Les échantillons ont été collectés en 2015 et aucun astronaute n’a été touché par ces bactéries. Elles ne semblent donc pas constituer un danger immédiat. Cependant, à l’avenir, les bactéries pourraient bien représenter un certain danger.

C’est pour cette raison que les chercheurs ont comparé leur résistance aux antibiotiques à celle des trois souches cliniques, et ont constaté que les Enterobacter spatiaux étaient résistants à la céfazoline, à la céfoxitine, à l’oxacilline, à la pénicilline et à la rifampine, et qu’ils présentaient divers degrés de résistance aux autres types d’antibiotiques.

Les chercheurs ont également découvert que, si les souches d’Enterobacter de la station spatiale ne sont pas actuellement pathogènes pour l’Homme, elles possèdent tout de même 112 gènes en commun avec les souches cliniques, associées à la virulence et aux maladies. Selon les modèles informatiques générés par les chercheurs, la probabilité qu’elles puissent devenir un jour un agent pathogène humain et causer une maladie est de 79%.

Bien entendu, cela doit encore être testé sur des organismes vivants, et les scientifiques devront réitérer les opérations. Heureusement, à l’heure actuelle, les astronautes sont à l’abri de l’infection par ces souches. Mais il ne faut pas négliger cette découverte, qui mérite une enquête approfondie et, éventuellement, de trouver un moyen pour que les résidents de la station spatiale n’aient pas à faire face à des maladies résistantes aux antibiotiques.

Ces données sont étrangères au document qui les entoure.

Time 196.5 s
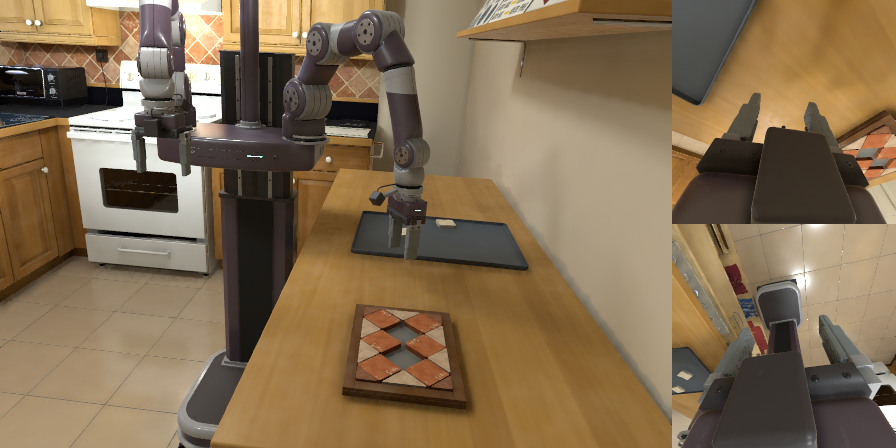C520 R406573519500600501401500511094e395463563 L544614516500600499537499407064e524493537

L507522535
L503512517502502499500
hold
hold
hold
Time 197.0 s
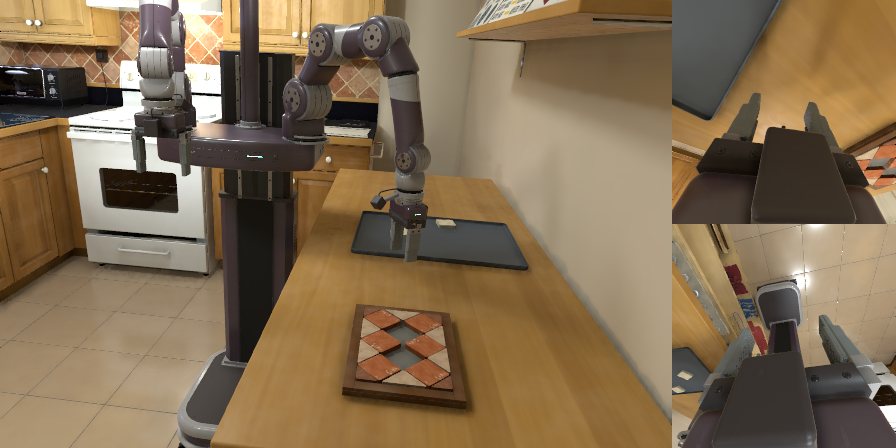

« Qu’un pathogène opportuniste tel que E. bugandensis soit ou non une cause de maladie dépend de nombreux facteurs, y compris environnementaux », a déclaré Venkateswaran. À présent, les chercheurs devront effectuer d’autres études in vivo, qui seront absolument nécessaires pour déterminer l’impact de ces bactéries dans les conditions de l’ISS, telles que la microgravité, d’autres facteurs liés à l’espace et les engins spatiaux, et afin d’en apprendre davantage sur leur potentiels pouvoirs pathogènes.